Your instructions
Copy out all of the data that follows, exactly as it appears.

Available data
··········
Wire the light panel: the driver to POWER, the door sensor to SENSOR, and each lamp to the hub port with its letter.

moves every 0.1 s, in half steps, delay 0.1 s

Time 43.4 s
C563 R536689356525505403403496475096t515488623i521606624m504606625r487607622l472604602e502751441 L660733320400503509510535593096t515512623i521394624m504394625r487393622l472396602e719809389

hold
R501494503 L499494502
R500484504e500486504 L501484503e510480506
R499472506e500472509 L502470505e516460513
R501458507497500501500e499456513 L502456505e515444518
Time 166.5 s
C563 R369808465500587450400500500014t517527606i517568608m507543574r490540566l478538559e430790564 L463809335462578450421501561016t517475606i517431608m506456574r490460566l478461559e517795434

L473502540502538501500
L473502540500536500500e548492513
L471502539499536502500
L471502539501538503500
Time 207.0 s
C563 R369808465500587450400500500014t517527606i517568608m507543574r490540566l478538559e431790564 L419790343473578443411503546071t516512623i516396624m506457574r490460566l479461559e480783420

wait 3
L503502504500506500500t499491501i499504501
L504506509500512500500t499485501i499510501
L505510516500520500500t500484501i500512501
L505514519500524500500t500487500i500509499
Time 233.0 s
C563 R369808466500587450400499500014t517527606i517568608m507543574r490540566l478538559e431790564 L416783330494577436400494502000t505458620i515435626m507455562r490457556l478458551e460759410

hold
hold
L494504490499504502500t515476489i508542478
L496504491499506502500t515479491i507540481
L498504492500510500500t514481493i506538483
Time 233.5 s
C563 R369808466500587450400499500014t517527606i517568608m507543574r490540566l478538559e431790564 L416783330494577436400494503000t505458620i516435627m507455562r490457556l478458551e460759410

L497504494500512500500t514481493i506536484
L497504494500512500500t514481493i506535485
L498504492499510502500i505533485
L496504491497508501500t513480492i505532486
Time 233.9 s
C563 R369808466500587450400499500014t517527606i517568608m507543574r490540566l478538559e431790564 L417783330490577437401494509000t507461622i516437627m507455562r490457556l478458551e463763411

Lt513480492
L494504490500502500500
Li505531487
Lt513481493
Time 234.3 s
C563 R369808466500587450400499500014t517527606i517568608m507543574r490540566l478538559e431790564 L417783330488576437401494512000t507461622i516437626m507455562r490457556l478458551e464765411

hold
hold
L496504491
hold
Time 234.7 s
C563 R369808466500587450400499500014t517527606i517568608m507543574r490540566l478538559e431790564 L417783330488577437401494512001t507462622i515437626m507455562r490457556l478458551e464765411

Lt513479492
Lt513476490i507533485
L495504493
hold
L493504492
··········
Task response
Wire the light panel: the driver to POWER, the door sensor to SENSOR, and each lamp to the hub port with its letter.

moves every 0.1 s, in half steps, delay 0.1 s

Time 43.4 s
C563 R536689356525505403403496475096t515488623i521606624m504606625r487607622l472604602e502751441 L660733320400503509510535593096t515512623i521394624m504394625r487393622l472396602e719809389

hold
R501494503 L499494502
R500484504e500486504 L501484503e510480506
R499472506e500472509 L502470505e516460513
R501458507497500501500e499456513 L502456505e515444518
Time 166.5 s
C563 R369808465500587450400500500014t517527606i517568608m507543574r490540566l478538559e430790564 L463809335462578450421501561016t517475606i517431608m506456574r490460566l478461559e517795434

L473502540502538501500
L473502540500536500500e548492513
L471502539499536502500
L471502539501538503500
Time 207.0 s
C563 R369808465500587450400500500014t517527606i517568608m507543574r490540566l478538559e431790564 L419790343473578443411503546071t516512623i516396624m506457574r490460566l479461559e480783420

wait 3
L503502504500506500500t499491501i499504501
L504506509500512500500t499485501i499510501
L505510516500520500500t500484501i500512501
L505514519500524500500t500487500i500509499
Time 233.0 s
C563 R369808466500587450400499500014t517527606i517568608m507543574r490540566l478538559e431790564 L416783330494577436400494502000t505458620i515435626m507455562r490457556l478458551e460759410

hold
hold
L494504490499504502500t515476489i508542478
L496504491499506502500t515479491i507540481
L498504492500510500500t514481493i506538483
Time 233.5 s
C563 R369808466500587450400499500014t517527606i517568608m507543574r490540566l478538559e431790564 L416783330494577436400494503000t505458620i516435627m507455562r490457556l478458551e460759410

L497504494500512500500t514481493i506536484
L497504494500512500500t514481493i506535485
L498504492499510502500i505533485
L496504491497508501500t513480492i505532486
Time 233.9 s
C563 R369808466500587450400499500014t517527606i517568608m507543574r490540566l478538559e431790564 L417783330490577437401494509000t507461622i516437627m507455562r490457556l478458551e463763411

Lt513480492
L494504490500502500500
Li505531487
Lt513481493
Time 234.3 s
C563 R369808466500587450400499500014t517527606i517568608m507543574r490540566l478538559e431790564 L417783330488576437401494512000t507461622i516437626m507455562r490457556l478458551e464765411

hold
hold
L496504491
hold
Time 234.7 s
C563 R369808466500587450400499500014t517527606i517568608m507543574r490540566l478538559e431790564 L417783330488577437401494512001t507462622i515437626m507455562r490457556l478458551e464765411

Lt513479492
Lt513476490i507533485
L495504493
hold
L493504492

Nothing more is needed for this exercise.